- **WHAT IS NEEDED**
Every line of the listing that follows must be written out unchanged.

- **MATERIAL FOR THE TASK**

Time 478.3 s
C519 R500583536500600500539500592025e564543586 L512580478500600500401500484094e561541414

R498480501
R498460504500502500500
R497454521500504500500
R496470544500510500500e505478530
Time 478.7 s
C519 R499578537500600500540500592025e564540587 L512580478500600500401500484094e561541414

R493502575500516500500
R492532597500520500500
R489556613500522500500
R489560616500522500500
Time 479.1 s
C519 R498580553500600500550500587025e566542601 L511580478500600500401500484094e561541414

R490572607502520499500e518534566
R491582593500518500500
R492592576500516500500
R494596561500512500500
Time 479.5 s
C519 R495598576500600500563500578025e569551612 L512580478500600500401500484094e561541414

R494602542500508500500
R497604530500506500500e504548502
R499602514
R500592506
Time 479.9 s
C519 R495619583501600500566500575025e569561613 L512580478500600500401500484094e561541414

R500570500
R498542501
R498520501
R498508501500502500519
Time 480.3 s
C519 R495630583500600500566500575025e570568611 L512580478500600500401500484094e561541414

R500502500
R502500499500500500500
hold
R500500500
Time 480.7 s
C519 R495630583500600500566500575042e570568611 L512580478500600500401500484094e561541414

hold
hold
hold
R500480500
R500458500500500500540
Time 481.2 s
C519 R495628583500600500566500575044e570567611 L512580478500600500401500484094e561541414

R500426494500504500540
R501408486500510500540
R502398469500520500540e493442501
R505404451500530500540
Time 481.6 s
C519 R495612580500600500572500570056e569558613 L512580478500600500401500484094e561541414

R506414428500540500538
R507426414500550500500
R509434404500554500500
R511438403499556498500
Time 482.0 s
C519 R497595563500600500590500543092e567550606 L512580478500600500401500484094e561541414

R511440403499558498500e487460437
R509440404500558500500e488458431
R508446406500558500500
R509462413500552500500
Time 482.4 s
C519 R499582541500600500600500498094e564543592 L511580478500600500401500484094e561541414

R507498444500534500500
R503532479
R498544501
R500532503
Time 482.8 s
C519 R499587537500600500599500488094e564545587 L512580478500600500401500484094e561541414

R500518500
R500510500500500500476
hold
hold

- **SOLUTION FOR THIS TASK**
Time 478.3 s
C519 R500583536500600500539500592025e564543586 L512580478500600500401500484094e561541414

R498480501
R498460504500502500500
R497454521500504500500
R496470544500510500500e505478530
Time 478.7 s
C519 R499578537500600500540500592025e564540587 L512580478500600500401500484094e561541414

R493502575500516500500
R492532597500520500500
R489556613500522500500
R489560616500522500500
Time 479.1 s
C519 R498580553500600500550500587025e566542601 L511580478500600500401500484094e561541414

R490572607502520499500e518534566
R491582593500518500500
R492592576500516500500
R494596561500512500500
Time 479.5 s
C519 R495598576500600500563500578025e569551612 L512580478500600500401500484094e561541414

R494602542500508500500
R497604530500506500500e504548502
R499602514
R500592506
Time 479.9 s
C519 R495619583501600500566500575025e569561613 L512580478500600500401500484094e561541414

R500570500
R498542501
R498520501
R498508501500502500519
Time 480.3 s
C519 R495630583500600500566500575025e570568611 L512580478500600500401500484094e561541414

R500502500
R502500499500500500500
hold
R500500500
Time 480.7 s
C519 R495630583500600500566500575042e570568611 L512580478500600500401500484094e561541414

hold
hold
hold
R500480500
R500458500500500500540
Time 481.2 s
C519 R495628583500600500566500575044e570567611 L512580478500600500401500484094e561541414

R500426494500504500540
R501408486500510500540
R502398469500520500540e493442501
R505404451500530500540
Time 481.6 s
C519 R495612580500600500572500570056e569558613 L512580478500600500401500484094e561541414

R506414428500540500538
R507426414500550500500
R509434404500554500500
R511438403499556498500
Time 482.0 s
C519 R497595563500600500590500543092e567550606 L512580478500600500401500484094e561541414

R511440403499558498500e487460437
R509440404500558500500e488458431
R508446406500558500500
R509462413500552500500
Time 482.4 s
C519 R499582541500600500600500498094e564543592 L511580478500600500401500484094e561541414

R507498444500534500500
R503532479
R498544501
R500532503
Time 482.8 s
C519 R499587537500600500599500488094e564545587 L512580478500600500401500484094e561541414

R500518500
R500510500500500500476
hold
hold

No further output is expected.